Quindi l’esternalità determina inefficienza e quindi fallimenti di mercato che devono essere corretti: guardando all’interesse sociale che va oltre il singolo benessere dei produttori e che considera anche il benessere dei soggetti terzi non coinvolti nell’attività di mercato, il policymaker dovrà intervenire per portare l’economia verso l’equilibrio di ottimo sociale.

Per fare ciò occorre che i soggetti considerino gli effetti esterni delle loro attività cioè che internalizzino l’esternalità (positiva o negativa):

l’intervento di policy dovrà incentivare o obbligare i soggetti a farlo attraverso una tassazione in caso di esternalità negative o un finanziamento/sussidio in caso di esternalità positive o attraverso norme ad hoc.

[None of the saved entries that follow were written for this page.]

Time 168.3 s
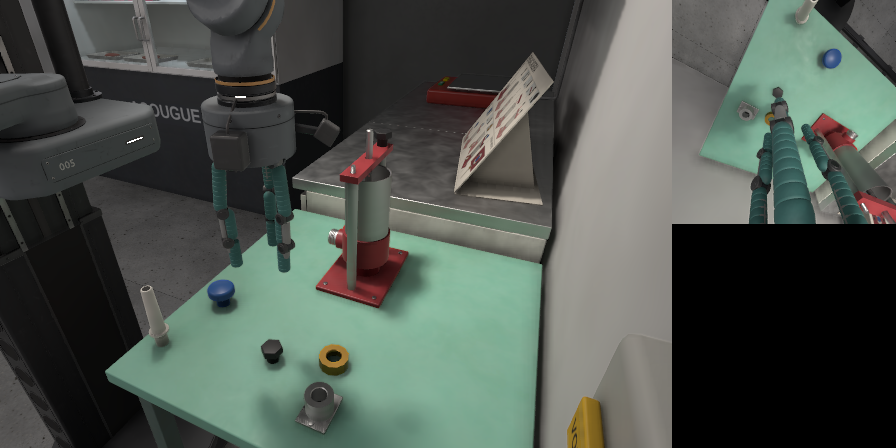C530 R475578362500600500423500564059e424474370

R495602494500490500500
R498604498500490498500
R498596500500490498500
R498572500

Ciò a cui miri il policymaker è l’internalizzazione delle esternalità.

Il fallimento di mercato è quindi corretto incentivando l’economia a spostarsi dall’equilibrio di mercato inefficiente all’equilibrio socialmente ottimo: il governo può internalizzare l’esternalità di produzione sussidiando la produzione cioè pagando il produttore di più rispetto alla quantità di equilibrio e raggiungere la quantità socialmente desiderabile.

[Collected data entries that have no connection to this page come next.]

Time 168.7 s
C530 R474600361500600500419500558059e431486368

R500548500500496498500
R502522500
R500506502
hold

Ma l’azione pubblica non è l’unica possibile per raggiungere l’equilibrio socialmente ottimo.

Infatti, l’assunzione di comportamenti non opportunistici e cooperativi, raggiungibili attraverso per esempio a meccanismi di punizioni, contribuiscono al raggiungimento di un sistema economico di equilibrio ottimo senza la necessità di un intervento pubblico correttivo.

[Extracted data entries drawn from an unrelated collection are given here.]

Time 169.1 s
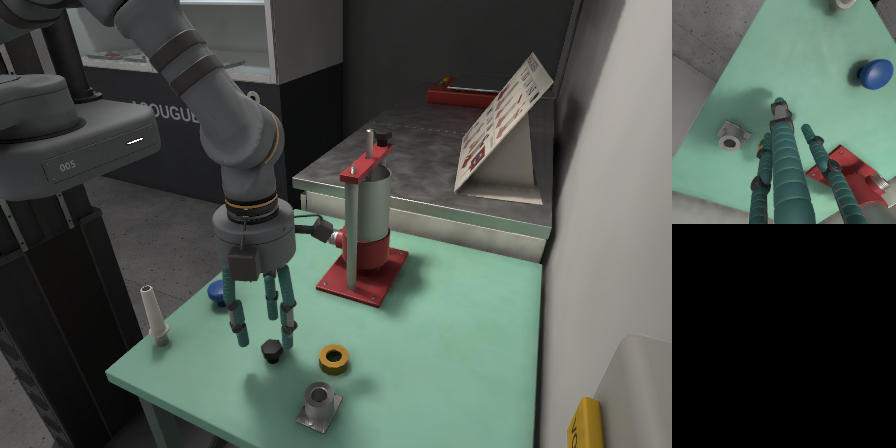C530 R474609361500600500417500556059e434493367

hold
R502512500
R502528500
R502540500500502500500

Dunque in generale esistono altri implicazioni di policy oltre l’intervento pubblico di tassazione/sussidio che riguardano i privati e che sono ad esempio l’accettazione di :

- codici morali e sanzioni sociali

- contratti privati

Ovviamente il secondo è sostenuto dal Teorema Coase per cui se i soggetti privati possono contrattare senza costi l’allocazione delle risorse allora il mercato può risolvere da solo il problema delle esternalità.

Nel momento in cui tuttavia, le condizioni del Teorema di Coase venissero meno per la presenza di costi troppo alti di transazione (intesi come i costi nei quali incorrono i soggetti privati per raggiungere e mettere in atto un accordo) allora l’interveto pubblico è

nuovamente chiamato in causa e può intervenire riducendo tali costi o definendo meglio i diritti di proprietà.

Per ultimi si osservi come l’equilibrio ottimo può essere raggiungo anche attraverso mezzi coercitivi, normativi.

Le Autorità Pubbliche fissando delle regole possono proibire alcuni comportamenti o richiederne degli altri (come la fissazione di livelli massimi di inquinamento): anche in questo caso si internalizza l’esternalità obbligando gli attori economici a operare secondo l’equilibrio di ottimo sociale.